- Portrait drawing of Gathorne Robert Girdlestone by William Rothenstein (1872–1945); sanguine and white chalk, c. 1899-1938, collection of the National Portrait Gallery, London
- Born: 1881
- Died: 1950 (aged 68–69)
- Scientific career
- Fields: orthopaedic surgery
- Institutions: Nuffield Orthopaedic Centre

= Gathorne Robert Girdlestone =

British orthopaedic surgeon

Gathorne Robert Girdlestone (1881–1950), often known as GRG, was a pioneering orthopaedic surgeon, the founder of the Nuffield Orthopaedic Centre, and the first Nuffield Professor of orthopaedic surgery at the University of Oxford.

== Life ==

Girdlestone was born in 1881, the son of Robert Baker Girdlestone, Canon of Christ Church, Oxford and first principal of Wycliffe Hall, Oxford. He went to Charterhouse and then to New College, Oxford.

He died on 30 December 1950.

== Work ==

In 1943 Girdlestone described the femoral head ostectomy – also known as the femoral head and neck ostectomy or Girdlestone procedure – an orthopaedic operation intended to rescue hip joints in humans in cases of severe damage, often through hip dysplasia or arthritis. In the twenty-first century the technique is commonly used in veterinary surgery and in humans in areas of the world where resources are limited.

== Recognition ==

There are two roads near the Nuffield Orthopaedic Centre in Oxford names after Gathorne Girdlestone: Gathorne Road and Girdlestone Road. It is difficult to know whether he would have been pleased with this honour, as he had refused to allow the Wingfield Hospital to bear his name. The Girdlestone Memorial Library (one of the Bodleian Libraries) at the Nuffield Orthopaedic Centre is named after him.

== Publications ==

Book publications include:
- The Diagnosis & Treatment of Tuberculosis of the Hip. London: Humphrey Milford, 1925.
- The Care and Cure of Crippled Children. The scheme of the Central Committee for the Care of Cripples. Bristol: J. Wright & Sons, 1925.
- Tuberculosis of Bone and Joint. London: Milford, 1940.
- A Regional Orthopaedic Service, and its association with the accident services of the region.
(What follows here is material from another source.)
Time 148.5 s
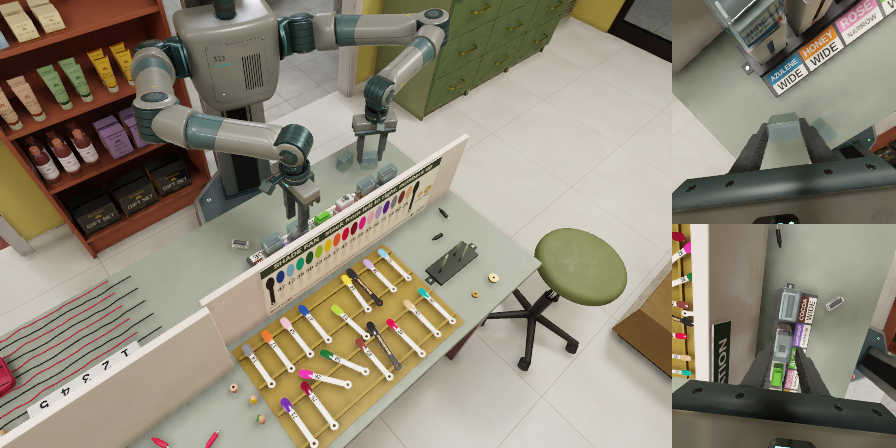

Oxford: Hall the Printer, [1949]

His published articles include:
- Gathorne Robert Girdlestone (1928). Arthrodesis and other operations for tuberculosis of the hip. In: The Robert Jones Birthday Volume: A collection of surgical essays. London: Humphrey Milford; Oxford: Oxford University Press. pp. 347–374.
- (1943). Acute pyogenic arthritis of the hip: an operation giving free access and effective drainage. Lancet. 241: 419–421.